Since its creation, Pepfar has enabled the delivery of more than 2.2 million HIV-negative babies with HIV-positive mothers, facilitated prevention through 15.2 million voluntary male circumcisions, reduced HIV infection rates in adolescent girls and young women in the highest HIV-burden communities in 10 African countries by 25% to 40%, delivered care to 6.4 million orphans and other children, trained 250 000 health workers, and contributed to health system strengthening in recipient countries.
In 2017 alone, it provided HIV testing services to 85.5 million people. It is by far the most consequential initiative ever launched against HIV/Aids, with the US having spent more than $70 billion so far.
In a small but significant way, the FPD research project in the Eastern Cape is punching well above its weight by using knowledge gleaned over the years on what works and what does not.
Its STI projects leverage its own infrastructure to conduct sexual health training in clinics, building on the knowledge gained through its research, while insights from the HIV pre-exposure prophylaxis studies help strengthen awareness and service delivery.
“I’m really enjoying the job,” says Peters.
He found the biggest barrier in the first few months of the job to be staff members’ reluctance when confronted with “the enormity of the STI burden out there”.
“But slowly they’ve realised how much the people out there really need help in a field that’s not always comfortable to work in. You know, if it’s from the waist down, it doesn’t exist,” he said in describing the all-too-common healthcare worker and patient attitudes.
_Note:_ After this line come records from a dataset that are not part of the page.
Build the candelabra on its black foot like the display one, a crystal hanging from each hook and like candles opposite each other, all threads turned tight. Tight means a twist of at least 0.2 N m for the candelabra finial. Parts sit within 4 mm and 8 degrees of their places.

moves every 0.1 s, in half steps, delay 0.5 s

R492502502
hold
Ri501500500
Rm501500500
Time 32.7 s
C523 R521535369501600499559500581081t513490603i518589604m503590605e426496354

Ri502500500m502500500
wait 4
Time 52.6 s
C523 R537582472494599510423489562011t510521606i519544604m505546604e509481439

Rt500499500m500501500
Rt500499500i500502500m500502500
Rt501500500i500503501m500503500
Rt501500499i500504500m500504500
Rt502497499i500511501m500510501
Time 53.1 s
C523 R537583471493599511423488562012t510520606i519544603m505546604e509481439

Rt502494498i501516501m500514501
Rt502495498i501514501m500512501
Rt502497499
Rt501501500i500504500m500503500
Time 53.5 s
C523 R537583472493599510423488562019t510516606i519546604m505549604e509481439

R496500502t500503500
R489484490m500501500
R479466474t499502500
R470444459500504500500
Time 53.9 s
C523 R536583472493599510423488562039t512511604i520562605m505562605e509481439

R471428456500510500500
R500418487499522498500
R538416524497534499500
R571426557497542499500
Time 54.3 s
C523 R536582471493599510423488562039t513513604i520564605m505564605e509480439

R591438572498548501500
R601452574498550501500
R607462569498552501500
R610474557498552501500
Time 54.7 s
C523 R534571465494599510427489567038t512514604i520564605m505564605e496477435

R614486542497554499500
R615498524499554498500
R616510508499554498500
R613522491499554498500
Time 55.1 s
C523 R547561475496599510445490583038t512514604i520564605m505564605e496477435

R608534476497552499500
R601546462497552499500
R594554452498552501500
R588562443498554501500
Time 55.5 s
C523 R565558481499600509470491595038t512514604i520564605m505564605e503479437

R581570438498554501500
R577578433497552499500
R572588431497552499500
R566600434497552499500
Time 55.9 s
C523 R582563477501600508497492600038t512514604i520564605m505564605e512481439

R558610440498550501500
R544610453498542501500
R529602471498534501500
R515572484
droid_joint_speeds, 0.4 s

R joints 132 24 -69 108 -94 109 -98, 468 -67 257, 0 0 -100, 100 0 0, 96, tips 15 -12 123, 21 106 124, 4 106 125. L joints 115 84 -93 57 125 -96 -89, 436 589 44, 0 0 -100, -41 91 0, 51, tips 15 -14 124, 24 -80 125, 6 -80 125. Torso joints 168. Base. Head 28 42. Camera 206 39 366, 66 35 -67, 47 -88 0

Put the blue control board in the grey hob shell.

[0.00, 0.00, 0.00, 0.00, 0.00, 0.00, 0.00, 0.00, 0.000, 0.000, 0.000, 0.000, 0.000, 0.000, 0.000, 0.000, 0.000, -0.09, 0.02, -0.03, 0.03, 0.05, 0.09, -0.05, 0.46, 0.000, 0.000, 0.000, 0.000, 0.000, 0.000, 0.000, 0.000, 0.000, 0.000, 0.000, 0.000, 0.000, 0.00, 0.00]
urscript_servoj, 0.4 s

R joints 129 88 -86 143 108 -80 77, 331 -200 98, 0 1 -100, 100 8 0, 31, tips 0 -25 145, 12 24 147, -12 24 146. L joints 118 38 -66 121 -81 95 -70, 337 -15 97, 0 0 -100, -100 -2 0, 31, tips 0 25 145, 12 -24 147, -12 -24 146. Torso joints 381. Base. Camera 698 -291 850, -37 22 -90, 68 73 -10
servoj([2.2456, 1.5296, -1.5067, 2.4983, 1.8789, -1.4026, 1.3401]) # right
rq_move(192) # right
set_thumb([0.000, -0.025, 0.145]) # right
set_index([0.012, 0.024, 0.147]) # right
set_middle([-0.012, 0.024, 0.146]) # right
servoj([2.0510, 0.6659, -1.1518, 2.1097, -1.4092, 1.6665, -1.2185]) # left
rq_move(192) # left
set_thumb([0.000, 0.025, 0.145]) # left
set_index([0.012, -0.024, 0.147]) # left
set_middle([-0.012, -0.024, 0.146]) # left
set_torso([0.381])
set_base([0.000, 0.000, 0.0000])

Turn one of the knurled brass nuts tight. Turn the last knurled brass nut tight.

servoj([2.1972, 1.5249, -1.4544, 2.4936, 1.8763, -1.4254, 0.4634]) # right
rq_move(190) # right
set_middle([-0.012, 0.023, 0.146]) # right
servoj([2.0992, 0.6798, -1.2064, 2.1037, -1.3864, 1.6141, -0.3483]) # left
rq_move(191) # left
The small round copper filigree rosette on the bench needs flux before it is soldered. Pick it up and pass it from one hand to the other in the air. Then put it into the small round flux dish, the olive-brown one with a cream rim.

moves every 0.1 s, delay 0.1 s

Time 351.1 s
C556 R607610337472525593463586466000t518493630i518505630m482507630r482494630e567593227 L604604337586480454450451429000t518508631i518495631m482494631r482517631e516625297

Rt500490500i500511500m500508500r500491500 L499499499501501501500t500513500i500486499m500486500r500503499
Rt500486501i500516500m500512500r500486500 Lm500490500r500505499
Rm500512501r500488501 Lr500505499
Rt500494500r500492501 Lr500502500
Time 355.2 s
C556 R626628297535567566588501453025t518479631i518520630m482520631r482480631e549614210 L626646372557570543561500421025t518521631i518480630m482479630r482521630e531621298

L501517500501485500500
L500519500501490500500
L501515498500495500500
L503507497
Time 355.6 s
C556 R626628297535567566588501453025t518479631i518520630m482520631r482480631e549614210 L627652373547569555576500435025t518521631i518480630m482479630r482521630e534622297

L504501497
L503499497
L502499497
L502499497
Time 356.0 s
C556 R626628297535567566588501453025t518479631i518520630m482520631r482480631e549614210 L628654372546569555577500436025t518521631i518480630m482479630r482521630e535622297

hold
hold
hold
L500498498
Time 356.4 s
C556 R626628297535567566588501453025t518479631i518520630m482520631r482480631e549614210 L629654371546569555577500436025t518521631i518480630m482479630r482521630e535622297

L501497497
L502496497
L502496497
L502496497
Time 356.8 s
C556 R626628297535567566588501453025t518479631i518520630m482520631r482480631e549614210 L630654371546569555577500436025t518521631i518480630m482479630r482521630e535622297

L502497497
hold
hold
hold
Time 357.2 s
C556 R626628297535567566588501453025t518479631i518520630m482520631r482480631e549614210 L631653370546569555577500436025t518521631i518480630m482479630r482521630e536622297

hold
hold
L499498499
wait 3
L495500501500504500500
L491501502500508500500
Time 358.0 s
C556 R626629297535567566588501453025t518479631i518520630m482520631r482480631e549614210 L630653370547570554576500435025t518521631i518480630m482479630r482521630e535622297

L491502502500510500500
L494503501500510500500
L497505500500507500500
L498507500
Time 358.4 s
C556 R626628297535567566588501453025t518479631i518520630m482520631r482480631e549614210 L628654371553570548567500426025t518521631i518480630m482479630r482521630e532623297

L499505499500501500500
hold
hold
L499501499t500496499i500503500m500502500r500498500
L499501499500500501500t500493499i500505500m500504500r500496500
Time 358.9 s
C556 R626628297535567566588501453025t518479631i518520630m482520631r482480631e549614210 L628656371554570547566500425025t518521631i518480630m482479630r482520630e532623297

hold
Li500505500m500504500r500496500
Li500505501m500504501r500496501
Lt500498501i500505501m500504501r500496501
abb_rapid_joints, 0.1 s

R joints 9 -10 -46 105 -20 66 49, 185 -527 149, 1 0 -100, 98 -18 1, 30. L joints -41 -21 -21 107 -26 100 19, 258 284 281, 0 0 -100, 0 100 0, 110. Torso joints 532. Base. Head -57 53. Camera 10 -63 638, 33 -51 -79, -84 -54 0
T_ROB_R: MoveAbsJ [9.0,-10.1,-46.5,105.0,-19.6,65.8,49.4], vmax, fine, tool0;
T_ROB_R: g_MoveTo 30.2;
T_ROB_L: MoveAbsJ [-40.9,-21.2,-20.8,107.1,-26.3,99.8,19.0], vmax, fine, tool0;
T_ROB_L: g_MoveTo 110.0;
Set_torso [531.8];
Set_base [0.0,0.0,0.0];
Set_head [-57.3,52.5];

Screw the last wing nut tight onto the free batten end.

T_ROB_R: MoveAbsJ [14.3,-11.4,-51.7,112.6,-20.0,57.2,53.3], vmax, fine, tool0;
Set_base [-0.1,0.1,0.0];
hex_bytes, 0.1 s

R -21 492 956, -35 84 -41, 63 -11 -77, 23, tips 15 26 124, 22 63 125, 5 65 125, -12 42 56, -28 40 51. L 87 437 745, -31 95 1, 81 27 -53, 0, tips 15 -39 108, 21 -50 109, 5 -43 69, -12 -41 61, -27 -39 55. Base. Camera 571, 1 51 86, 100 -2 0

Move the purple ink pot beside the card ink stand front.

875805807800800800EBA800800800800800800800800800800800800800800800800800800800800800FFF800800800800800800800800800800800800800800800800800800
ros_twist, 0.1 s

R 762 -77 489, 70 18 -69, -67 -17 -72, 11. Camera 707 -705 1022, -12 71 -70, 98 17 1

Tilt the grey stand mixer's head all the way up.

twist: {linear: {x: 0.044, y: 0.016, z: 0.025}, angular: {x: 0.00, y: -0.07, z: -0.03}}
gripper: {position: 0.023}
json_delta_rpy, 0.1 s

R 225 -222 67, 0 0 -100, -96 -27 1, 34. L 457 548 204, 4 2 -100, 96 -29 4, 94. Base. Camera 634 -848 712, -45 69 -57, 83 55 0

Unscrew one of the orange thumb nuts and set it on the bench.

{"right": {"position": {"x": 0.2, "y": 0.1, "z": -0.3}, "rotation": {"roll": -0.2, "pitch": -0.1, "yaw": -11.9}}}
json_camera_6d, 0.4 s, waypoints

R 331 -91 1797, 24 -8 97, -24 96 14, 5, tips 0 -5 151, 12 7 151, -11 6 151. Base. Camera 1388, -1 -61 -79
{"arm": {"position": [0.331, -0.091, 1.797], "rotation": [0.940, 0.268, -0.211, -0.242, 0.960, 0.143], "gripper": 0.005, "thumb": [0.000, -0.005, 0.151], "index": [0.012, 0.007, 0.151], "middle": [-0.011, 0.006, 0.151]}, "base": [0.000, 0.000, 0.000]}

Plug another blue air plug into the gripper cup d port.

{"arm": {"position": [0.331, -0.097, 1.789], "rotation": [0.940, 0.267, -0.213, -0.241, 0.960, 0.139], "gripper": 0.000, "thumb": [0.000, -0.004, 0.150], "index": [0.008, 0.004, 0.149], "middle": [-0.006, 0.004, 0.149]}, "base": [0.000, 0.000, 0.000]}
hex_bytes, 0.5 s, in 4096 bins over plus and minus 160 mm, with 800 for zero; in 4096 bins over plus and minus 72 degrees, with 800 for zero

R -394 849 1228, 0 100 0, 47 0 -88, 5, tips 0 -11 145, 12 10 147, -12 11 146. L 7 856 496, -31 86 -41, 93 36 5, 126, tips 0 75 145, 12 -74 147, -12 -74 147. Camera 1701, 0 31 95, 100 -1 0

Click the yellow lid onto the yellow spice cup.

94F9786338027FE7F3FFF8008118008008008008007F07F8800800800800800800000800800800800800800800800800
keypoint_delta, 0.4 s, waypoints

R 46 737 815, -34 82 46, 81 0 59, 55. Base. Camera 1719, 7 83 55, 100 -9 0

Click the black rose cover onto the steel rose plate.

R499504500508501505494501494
“They initially struggle to work with things like genital ulcers. But they get a lot of appreciation in return — and they find a lot of serious pathology. Slowly they’ve realised that they’re making a big difference. It’s so cool to see staff enjoying working with sexual health,” said Peters.
“I mean, they can be dealing with anything from infectious diseases to cancer, from sexual violence to happy couples that are pregnant. You never know what you’re going to get.”
Peters says the FPD tries to position its research and programme implementation resources at the interface of community development, service delivery and systems strengthening.
As his team so well knows from making a huge difference in a single patient’s life, just telling the Foundation for Professional Development’s story will hopefully put them more firmly on the radar, to the benefit of all in the Eastern Cape’s struggling healthcare sector.